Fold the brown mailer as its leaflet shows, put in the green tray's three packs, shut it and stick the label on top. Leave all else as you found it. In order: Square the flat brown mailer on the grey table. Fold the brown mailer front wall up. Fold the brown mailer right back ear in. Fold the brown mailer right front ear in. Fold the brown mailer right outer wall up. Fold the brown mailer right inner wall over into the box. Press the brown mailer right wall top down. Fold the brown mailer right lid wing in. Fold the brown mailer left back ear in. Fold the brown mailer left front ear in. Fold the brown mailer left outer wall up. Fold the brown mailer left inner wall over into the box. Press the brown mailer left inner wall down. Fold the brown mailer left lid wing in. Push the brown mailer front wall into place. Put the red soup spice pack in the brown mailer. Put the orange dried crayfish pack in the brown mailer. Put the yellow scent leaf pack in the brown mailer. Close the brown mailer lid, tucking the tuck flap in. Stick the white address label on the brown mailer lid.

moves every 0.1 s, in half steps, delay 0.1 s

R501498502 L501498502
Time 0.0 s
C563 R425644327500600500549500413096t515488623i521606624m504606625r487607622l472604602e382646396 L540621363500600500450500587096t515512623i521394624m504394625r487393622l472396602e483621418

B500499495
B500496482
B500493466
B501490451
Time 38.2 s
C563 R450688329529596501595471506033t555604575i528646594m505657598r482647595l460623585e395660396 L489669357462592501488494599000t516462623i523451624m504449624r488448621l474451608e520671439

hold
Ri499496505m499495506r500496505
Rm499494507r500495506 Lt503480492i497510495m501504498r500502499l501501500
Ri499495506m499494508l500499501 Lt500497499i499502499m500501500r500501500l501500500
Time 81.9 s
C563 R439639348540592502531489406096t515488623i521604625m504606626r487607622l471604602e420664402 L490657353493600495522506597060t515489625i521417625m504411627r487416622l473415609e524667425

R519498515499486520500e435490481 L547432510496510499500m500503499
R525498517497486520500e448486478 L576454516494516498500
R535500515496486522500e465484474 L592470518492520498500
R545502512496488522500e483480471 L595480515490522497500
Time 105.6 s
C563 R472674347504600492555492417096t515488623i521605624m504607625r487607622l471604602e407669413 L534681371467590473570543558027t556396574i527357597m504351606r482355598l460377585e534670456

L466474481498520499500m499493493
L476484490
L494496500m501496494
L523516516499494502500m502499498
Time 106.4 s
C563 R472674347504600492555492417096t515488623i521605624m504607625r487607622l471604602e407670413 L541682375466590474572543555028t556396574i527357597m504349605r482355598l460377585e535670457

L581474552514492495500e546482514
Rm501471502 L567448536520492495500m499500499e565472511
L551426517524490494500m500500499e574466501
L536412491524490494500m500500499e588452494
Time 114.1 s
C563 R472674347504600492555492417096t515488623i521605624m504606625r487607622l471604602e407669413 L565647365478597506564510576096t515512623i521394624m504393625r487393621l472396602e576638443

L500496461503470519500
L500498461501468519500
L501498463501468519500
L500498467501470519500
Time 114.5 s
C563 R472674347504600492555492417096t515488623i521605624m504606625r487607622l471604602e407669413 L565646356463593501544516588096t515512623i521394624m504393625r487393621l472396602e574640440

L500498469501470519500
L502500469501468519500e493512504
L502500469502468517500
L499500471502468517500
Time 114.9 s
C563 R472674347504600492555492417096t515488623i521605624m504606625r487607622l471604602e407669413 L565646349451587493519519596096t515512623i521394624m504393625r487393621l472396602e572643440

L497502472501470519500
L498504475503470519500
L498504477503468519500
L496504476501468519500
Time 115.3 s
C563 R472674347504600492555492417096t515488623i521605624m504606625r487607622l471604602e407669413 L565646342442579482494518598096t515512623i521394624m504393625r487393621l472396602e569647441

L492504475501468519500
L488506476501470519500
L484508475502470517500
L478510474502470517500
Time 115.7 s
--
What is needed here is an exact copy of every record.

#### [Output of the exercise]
Fold the brown mailer as its leaflet shows, put in the green tray's three packs, shut it and stick the label on top. Leave all else as you found it. In order: Square the flat brown mailer on the grey table. Fold the brown mailer front wall up. Fold the brown mailer right back ear in. Fold the brown mailer right front ear in. Fold the brown mailer right outer wall up. Fold the brown mailer right inner wall over into the box. Press the brown mailer right wall top down. Fold the brown mailer right lid wing in. Fold the brown mailer left back ear in. Fold the brown mailer left front ear in. Fold the brown mailer left outer wall up. Fold the brown mailer left inner wall over into the box. Press the brown mailer left inner wall down. Fold the brown mailer left lid wing in. Push the brown mailer front wall into place. Put the red soup spice pack in the brown mailer. Put the orange dried crayfish pack in the brown mailer. Put the yellow scent leaf pack in the brown mailer. Close the brown mailer lid, tucking the tuck flap in. Stick the white address label on the brown mailer lid.

moves every 0.1 s, in half steps, delay 0.1 s

R501498502 L501498502
Time 0.0 s
C563 R425644327500600500549500413096t515488623i521606624m504606625r487607622l472604602e382646396 L540621363500600500450500587096t515512623i521394624m504394625r487393622l472396602e483621418

B500499495
B500496482
B500493466
B501490451
Time 38.2 s
C563 R450688329529596501595471506033t555604575i528646594m505657598r482647595l460623585e395660396 L489669357462592501488494599000t516462623i523451624m504449624r488448621l474451608e520671439

hold
Ri499496505m499495506r500496505
Rm499494507r500495506 Lt503480492i497510495m501504498r500502499l501501500
Ri499495506m499494508l500499501 Lt500497499i499502499m500501500r500501500l501500500
Time 81.9 s
C563 R439639348540592502531489406096t515488623i521604625m504606626r487607622l471604602e420664402 L490657353493600495522506597060t515489625i521417625m504411627r487416622l473415609e524667425

R519498515499486520500e435490481 L547432510496510499500m500503499
R525498517497486520500e448486478 L576454516494516498500
R535500515496486522500e465484474 L592470518492520498500
R545502512496488522500e483480471 L595480515490522497500
Time 105.6 s
C563 R472674347504600492555492417096t515488623i521605624m504607625r487607622l471604602e407669413 L534681371467590473570543558027t556396574i527357597m504351606r482355598l460377585e534670456

L466474481498520499500m499493493
L476484490
L494496500m501496494
L523516516499494502500m502499498
Time 106.4 s
C563 R472674347504600492555492417096t515488623i521605624m504607625r487607622l471604602e407670413 L541682375466590474572543555028t556396574i527357597m504349605r482355598l460377585e535670457

L581474552514492495500e546482514
Rm501471502 L567448536520492495500m499500499e565472511
L551426517524490494500m500500499e574466501
L536412491524490494500m500500499e588452494
Time 114.1 s
C563 R472674347504600492555492417096t515488623i521605624m504606625r487607622l471604602e407669413 L565647365478597506564510576096t515512623i521394624m504393625r487393621l472396602e576638443

L500496461503470519500
L500498461501468519500
L501498463501468519500
L500498467501470519500
Time 114.5 s
C563 R472674347504600492555492417096t515488623i521605624m504606625r487607622l471604602e407669413 L565646356463593501544516588096t515512623i521394624m504393625r487393621l472396602e574640440

L500498469501470519500
L502500469501468519500e493512504
L502500469502468517500
L499500471502468517500
Time 114.9 s
C563 R472674347504600492555492417096t515488623i521605624m504606625r487607622l471604602e407669413 L565646349451587493519519596096t515512623i521394624m504393625r487393621l472396602e572643440

L497502472501470519500
L498504475503470519500
L498504477503468519500
L496504476501468519500
Time 115.3 s
C563 R472674347504600492555492417096t515488623i521605624m504606625r487607622l471604602e407669413 L565646342442579482494518598096t515512623i521394624m504393625r487393621l472396602e569647441

L492504475501468519500
L488506476501470519500
L484508475502470517500
L478510474502470517500
Time 115.7 s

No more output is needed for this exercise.